Yasin Yılmaz

Personal information
- Date of birth: 19 February 1989 (age 37)
- Place of birth: Munich, West Germany
- Height: 1.81 m (5 ft 11 in)
- Position: Midfielder

Team information
- Current team: FC Deisenhofen
- Number: 10

Youth career
- 1996–2000: SF Harteck
- 2000–2004: SpVgg Feldmoching
- 2004–2007: Bayern Munich
- 2007–2008: SpVgg Unterhaching

Senior career*
- Years: Team / Apps / (Gls)
- 2008–2011: SpVgg Unterhaching II / 85 / (14)
- 2010–2013: SpVgg Unterhaching / 53 / (5)
- 2013–2014: Adanaspor / 4 / (0)
- 2014: Tarsus Idman Yurdu / 4 / (0)
- 2014–2017: FC Unterföhring / 59 / (9)
- 2017–2020: Türkgücü München / 69 / (35)
- 2020–2022: Türkspor Augsburg / 12 / (5)
- 2022–2024: FC Ismaning / 44 / (14)
- 2024–: FC Deisenhofen / 32 / (10)

= Yasin Yılmaz =

Turkish-German footballer

Yasin Yılmaz (born 19 February 1989) is a Turkish-German professional footballer who plays as a midfielder for Bayernliga club FC Deisenhofen.

==Career==
Yılmaz played in Bayern Munich's youth system, before being released in 2007 and signing for neighbours SpVgg Unterhaching.

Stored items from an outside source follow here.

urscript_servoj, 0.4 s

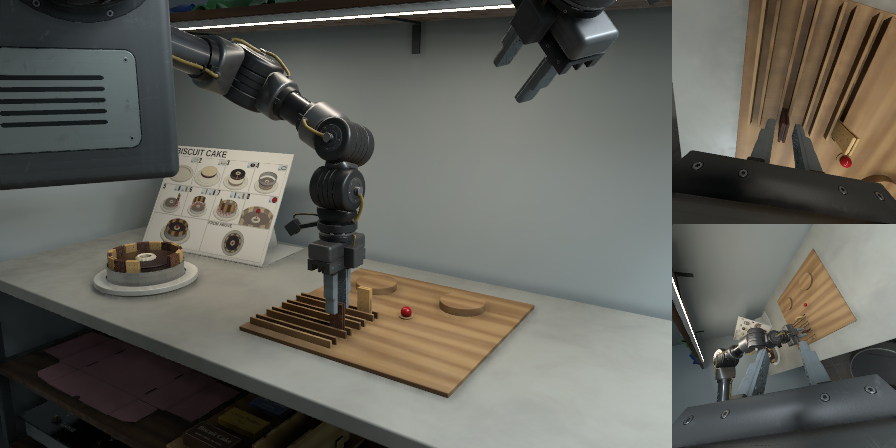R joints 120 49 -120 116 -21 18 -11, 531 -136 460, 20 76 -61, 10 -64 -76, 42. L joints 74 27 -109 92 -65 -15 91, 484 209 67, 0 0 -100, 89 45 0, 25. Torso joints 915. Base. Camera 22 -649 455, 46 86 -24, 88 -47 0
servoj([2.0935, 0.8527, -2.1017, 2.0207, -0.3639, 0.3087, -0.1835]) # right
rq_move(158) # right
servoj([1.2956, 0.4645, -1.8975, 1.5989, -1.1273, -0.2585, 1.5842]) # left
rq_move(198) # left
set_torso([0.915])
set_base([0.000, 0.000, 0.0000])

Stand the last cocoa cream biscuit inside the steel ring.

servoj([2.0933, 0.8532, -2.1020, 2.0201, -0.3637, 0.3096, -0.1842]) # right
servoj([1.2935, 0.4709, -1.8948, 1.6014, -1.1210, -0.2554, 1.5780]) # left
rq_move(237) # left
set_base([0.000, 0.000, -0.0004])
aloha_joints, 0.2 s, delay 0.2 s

After a few years in the club's reserve team, he made his debut in a 3. Liga match against Bayern Munich II in February 2011, as a substitute for Tim Jerat. Since then he held down a regular place in the first team, before leaving the club at the end of the 2012–13 season to join Adanaspor.